Re: Cursor + upsert (astronomical data)

Поиск
Список
Период
Сортировка
От Craig James
Тема Re: Cursor + upsert (astronomical data)
Дата
Msg-id CAFwQ8rfW3B9JHqQnbQHYjdez=qOKF6a4Lc3pw=p3_ZQ6WKpitw@mail.gmail.com
обсуждение исходный текст
Ответ на Re: Cursor + upsert (astronomical data)  (Jiří Nádvorník <nadvornik.ji@gmail.com>)
Ответы Re: Cursor + upsert (astronomical data)
Re: Cursor + upsert (astronomical data)
Список pgsql-performance
Jiri,

If you haven't looked at clustering algorithms yet, you might want to do so. Your problem is a special case of clustering, where you have a large number of small clusters.  A good place to start is the overview on Wikipedia: http://en.wikipedia.org/wiki/Cluster_analysis

A lot of people have worked extensively on this problem, and you might find a good solution, or at least some ideas to guide your own algorithm. In my field (chemistry), researchers often need to cluster 10^6 to 10^7 chemical compounds, and a great deal of research has gone into efficient ways to do so.

Craig



On Sun, Jul 27, 2014 at 7:35 AM, Jiří Nádvorník <nadvornik.ji@gmail.com> wrote:

Hi Vitalii, thank you for your reply.

 

The problem you suggested can in the most pathological way be, that these observations are on one line. As you suggested it, the B would be in the middle. So A and C are not in 1 arcsec range of each other, but they must be within 1 arcsec of their common average coordinates. If the distances between A,B,C are 1 arcsec for each, the right solution is to pick B as reference identifier and assign A and C to it.

 

We already tried the approach you suggest with applying a grid based on the Q3C indexing of the database. We were not just rounding the results, but using the center of the Q3C “square” in which the observation took place. The result was poor however – 22% of the identifiers were closer to each other than 1 arcsec. That means that when you crossmatch the original observations to them, you don’t know which one to use and you have duplicates. The reason for this is that nearly all of the observations are from SMC (high density of observations), which causes that you have more than 2 “rounded” positions in a row and don’t know which ones to join together (compute average coordinates from it). If it is not clear enough I can draw it on an image for you.

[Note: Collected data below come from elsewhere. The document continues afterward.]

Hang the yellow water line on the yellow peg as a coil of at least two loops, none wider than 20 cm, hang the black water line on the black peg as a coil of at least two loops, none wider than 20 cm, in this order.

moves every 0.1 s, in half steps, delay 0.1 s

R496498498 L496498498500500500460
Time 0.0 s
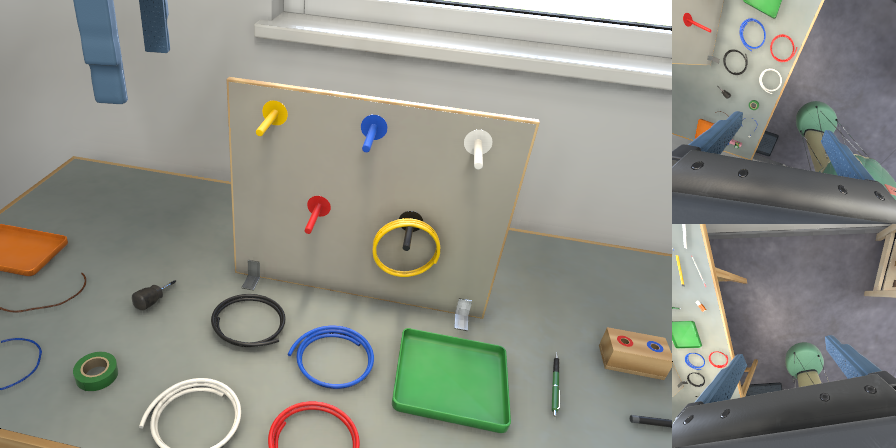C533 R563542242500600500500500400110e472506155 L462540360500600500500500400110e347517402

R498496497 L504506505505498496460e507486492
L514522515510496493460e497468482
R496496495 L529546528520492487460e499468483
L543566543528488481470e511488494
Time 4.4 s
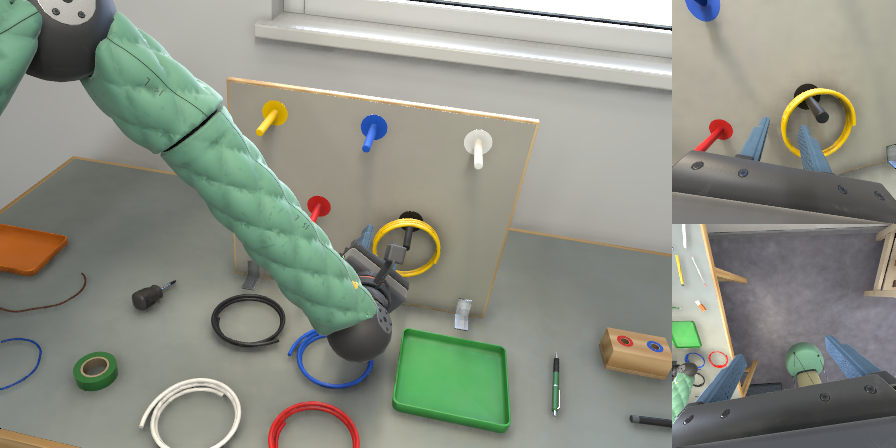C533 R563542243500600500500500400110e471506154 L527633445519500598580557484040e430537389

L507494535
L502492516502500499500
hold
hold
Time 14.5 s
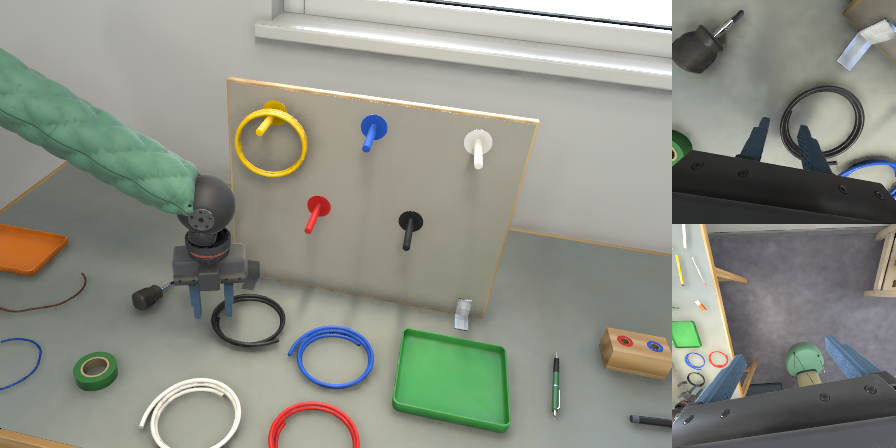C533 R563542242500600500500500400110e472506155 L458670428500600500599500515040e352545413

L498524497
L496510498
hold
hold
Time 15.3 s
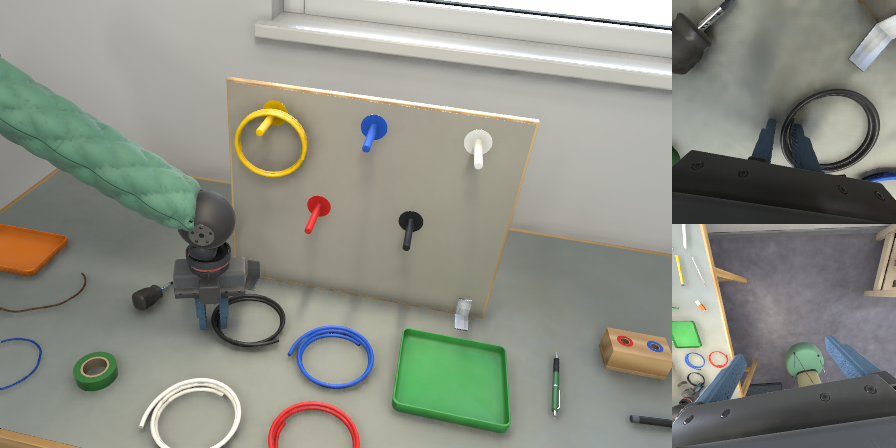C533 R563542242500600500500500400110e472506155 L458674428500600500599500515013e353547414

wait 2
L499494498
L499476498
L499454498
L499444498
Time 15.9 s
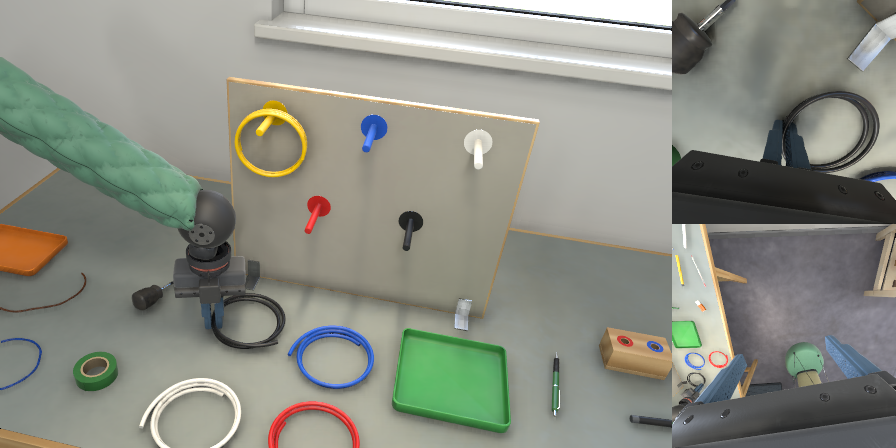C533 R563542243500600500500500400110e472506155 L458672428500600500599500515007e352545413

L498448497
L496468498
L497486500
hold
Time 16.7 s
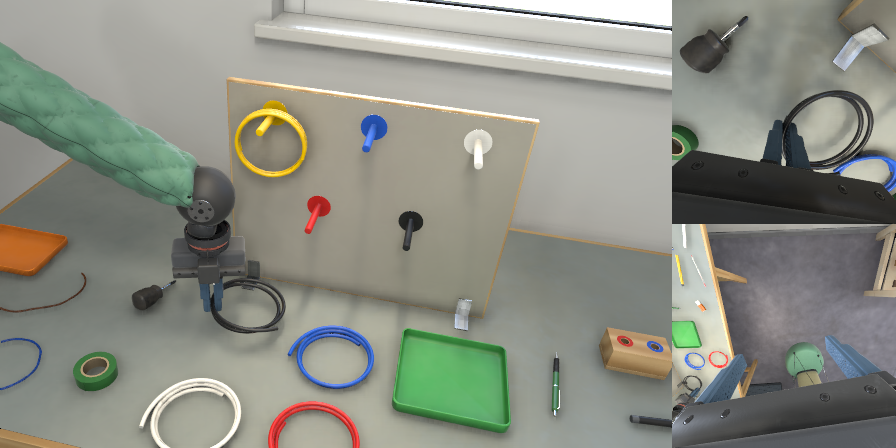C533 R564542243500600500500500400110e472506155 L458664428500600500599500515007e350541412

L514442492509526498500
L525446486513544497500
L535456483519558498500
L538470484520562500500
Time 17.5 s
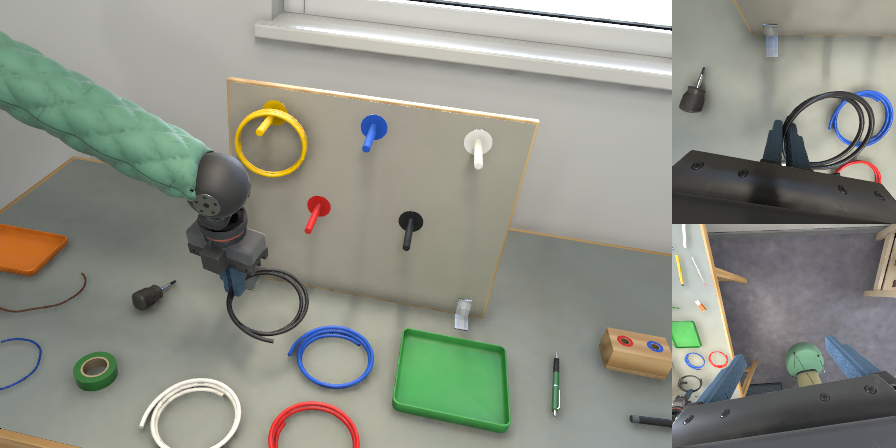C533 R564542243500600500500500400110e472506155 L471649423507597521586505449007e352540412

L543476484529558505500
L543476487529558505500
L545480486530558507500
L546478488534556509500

Maybe the simple round up would have better results because the squares are not each the same size and you can scale them only by 2 (2-times smaller, or larger square). We used a squre with the side cca 0.76 arcsec which approximately covers the 1 arcsec radius circle.

 

Oh and one more important thing. The difficulty of our data is not that it is 3e8 rows. But in the highest density, there are cca 1000 images overlapping. Which kills you when you try to self-join the observations to find neighbours for each of them – the quadratic complexity is based on the overlappingon the image (e.g. 10000 observations on one image with another 999 images overlapping it means 10000 *1000^2).

 

Best regards,

 

Jiri Nadvornik

 

From: tivv00@gmail.com [mailto:tivv00@gmail.com] On Behalf Of Vitalii Tymchyshyn
Sent: Sunday, July 27, 2014 8:06 AM
To: Jiří Nádvorník
Cc: pgsql-performance@postgresql.org
Subject: Re: [PERFORM] Cursor + upsert (astronomical data)

 

I am not sure I understand the problem fully, e.g. what to do if there are observations A,B and C with A to B and B to C less then treshold and A to C over treshold, but anyway.

Could you first apply a kind of grid to your observations? What I mean is to round your coords to, say, 1/2 arcsec on each axe and group the results. I think you will have most observations grouped this way and then use your regular algorithm to combine the results.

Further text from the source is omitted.